229 responses to “Flash Fiction Challenge: Just The Opening Line”

  1. I had a vague notion that jumping off of a fifty-foot wall to attack a twelve-foot tall Troll may not have been the smartest idea I’ve ever had, but I wasn’t going to let a little thing like that stop me.

  2. Somewhere in between running for my life in little more than my cabana wear through a heavily secured fortress, I forgot to look for important things like not teleporting myself into a concrete wall.

  3. “I was standing by the frozen lake when she came out of the mist, her head surrounded by a golden halo.”

    OK, now I have to go and write the story that goes along with this!

  4. He was nine when he watched his father die, brawling with the other men of Llangennith for beach salvage like dogs over a carcass, and he grinned madly as the man he knew as “Da” fell in the surf and failed to rise.

  5. One of the downsides to living in the digital age, as opposed to the forties, is the fact that a laptop computer and a cell phone with voice mail can do everything a secretary can–except make coffee, screen clients, and fill out a skirt.

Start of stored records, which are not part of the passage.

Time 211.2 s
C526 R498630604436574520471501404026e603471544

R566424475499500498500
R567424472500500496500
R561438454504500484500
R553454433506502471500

  6. The most significant image in my memory – the most prominent, outstanding, strange and wonderful image – was the last thing I can remember seeing before I died.

  7. He looked more like an avenging angel of God than a young computer hacker as he strode through the smoke and flames to sweep me up in a single fluid motion without saying a word.

  8. *typo in the first one*

    You couldn’t really explain twelve bodies, a torched summer house, an Amber alert and four broken ribs, but Tommy had to try, for mom’s sake.

  9. *Oops. The previous was draft, here is the edited version. *

    After loosing everything last year, I never would of thought that my nightmare inspired screams of torment would change my existence again.

  10. Okay, I can deal with the two card counting Elves and the Dwarf trying to palm aces, but what really chaffed my Licensed Hero ass was the dyslexic Dragon taking up seats five, six and seven who was a better card cheat than I’ve ever been, and not knowing how to expose him without becoming a tasty snack in the process.

  11. The echo of his last shotgun blast was fading as Thor Slaymaster stepped over the broken, bleeding bodies of what had once been a minor Canadian pop group known as “Nickelback.”

  12. Connie wanted so badly to back away as she closed the iron door of the wood stove, but instead she forced herself to watch through the window until the baby’s shoes, their white canvas now stained a bright red, finally caught.